An attorney's lien is of two kinds: one is called retaining alien and the other charging lien. The retaining lien is the right of the attorney to retain the funds, documents, and papers of
his client which have lawfully come into his possession until his lawful fees and disbursements have been paid and to apply such funds to the satisfaction thereof. The charging lien
is the right which the attorney has upon all judgments for the payment of money, and executions issued in pursuance of said judgments, which he has secured in litigation of his
client (Section 33, Rule 127; Rustia vs. Abeto, 72 Phil., 133). Under this rule, this lien, whether retaining or charging, takes legal effect only from and after, but not before, notice of
said lien has been entered in the record and served on the adverse party (Macondray & Company, Inc. vs. Jose, 66 Phil., 590; Menzi and Company vs. Bastida, 63 Phil., 16).

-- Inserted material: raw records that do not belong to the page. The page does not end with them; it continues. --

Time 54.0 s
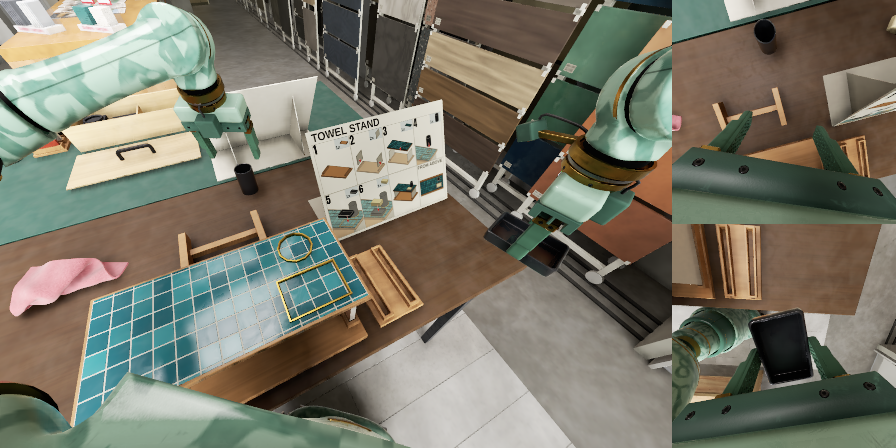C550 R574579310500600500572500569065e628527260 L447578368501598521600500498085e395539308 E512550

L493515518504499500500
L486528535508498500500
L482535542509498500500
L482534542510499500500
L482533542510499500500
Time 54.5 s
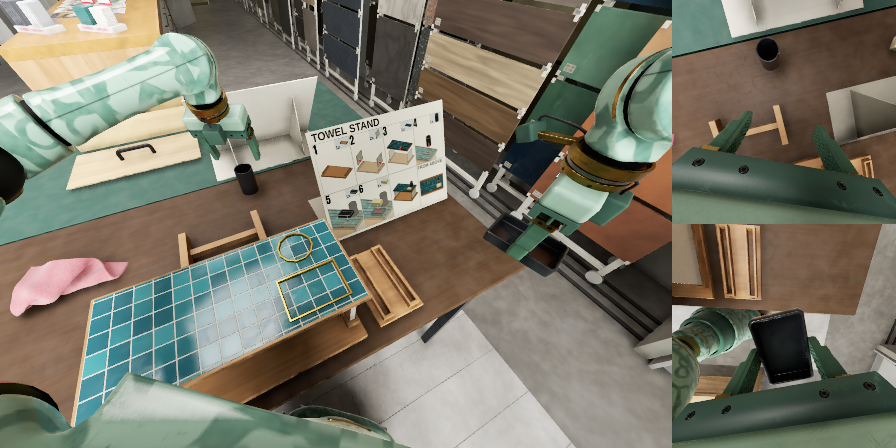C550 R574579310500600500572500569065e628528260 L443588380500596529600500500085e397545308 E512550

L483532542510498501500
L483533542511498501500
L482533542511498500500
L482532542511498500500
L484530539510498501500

It may therefore be seen that the right of a lawyer to insure the payment of his professional fee is either to retain the funds, documents, and papers of his client which may have
lawfully come into his possession, or to enforce it upon any judgment for the payment of money he may secure in favor of his client. And it has been held that the retaining lien is
dependent upon possession and does not attach to anything not in attorney's hands. The lien exists only so long as the attorney's retains possession ends (Rustia vs. Abeto, supra).

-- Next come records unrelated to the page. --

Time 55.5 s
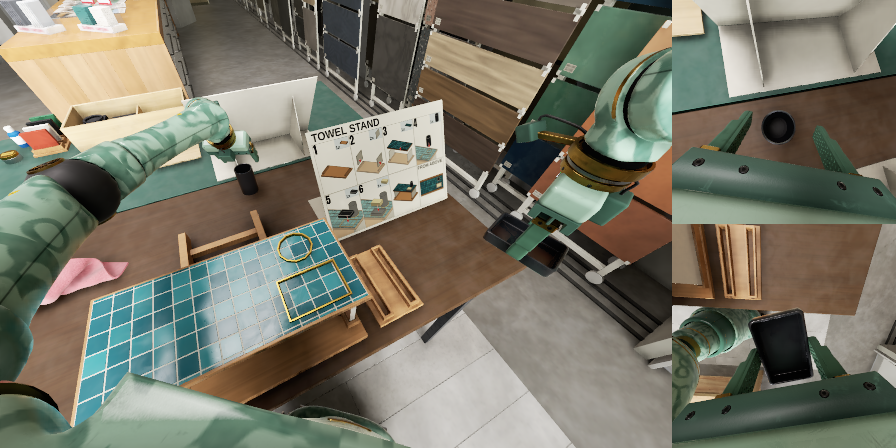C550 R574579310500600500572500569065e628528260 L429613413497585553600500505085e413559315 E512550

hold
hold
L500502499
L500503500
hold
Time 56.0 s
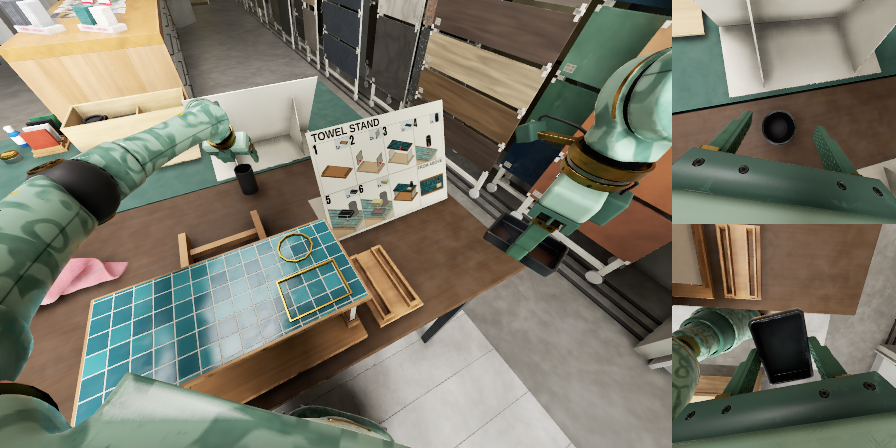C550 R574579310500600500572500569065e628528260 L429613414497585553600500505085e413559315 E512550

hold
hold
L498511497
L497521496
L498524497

In the instant case, the lien which respondent attorney tried to enforce for the satisfaction of his professional fee is charging in the sense that his purpose is to make of record his
claim in order that it may be considered in the execution of the judgment that may be rendered in the case, and this he has already done. Thus, he had already caused a statement
of his claim to be entered in the record of the ejectment case and that is all what the rule requires of him to do. Certainly, he cannot go any further, such as what he led the trial court
to do, that is, to have his lien annotated on the back of the title of petitioners which is beyond the province of the court. The lien of respondent is not of a nature which attaches to the
property in litigation but is at most a personal claim enforceable by a writ of execution. The respondent judge has therefore exceeded his authority in issuing the order subject of the
present petition for certiorari.
Petition is granted. The order of respondent judge dated July 10, 1957 is hereby set aside. Costs against respondent Flaviano T. Dalisay, Jr.
Paras, C.J., Bengzon, Padilla, Montemayor, Reyes, A., Labrador, Concepcion, Reyes, J.B.L. and Endencia, JJ., concur.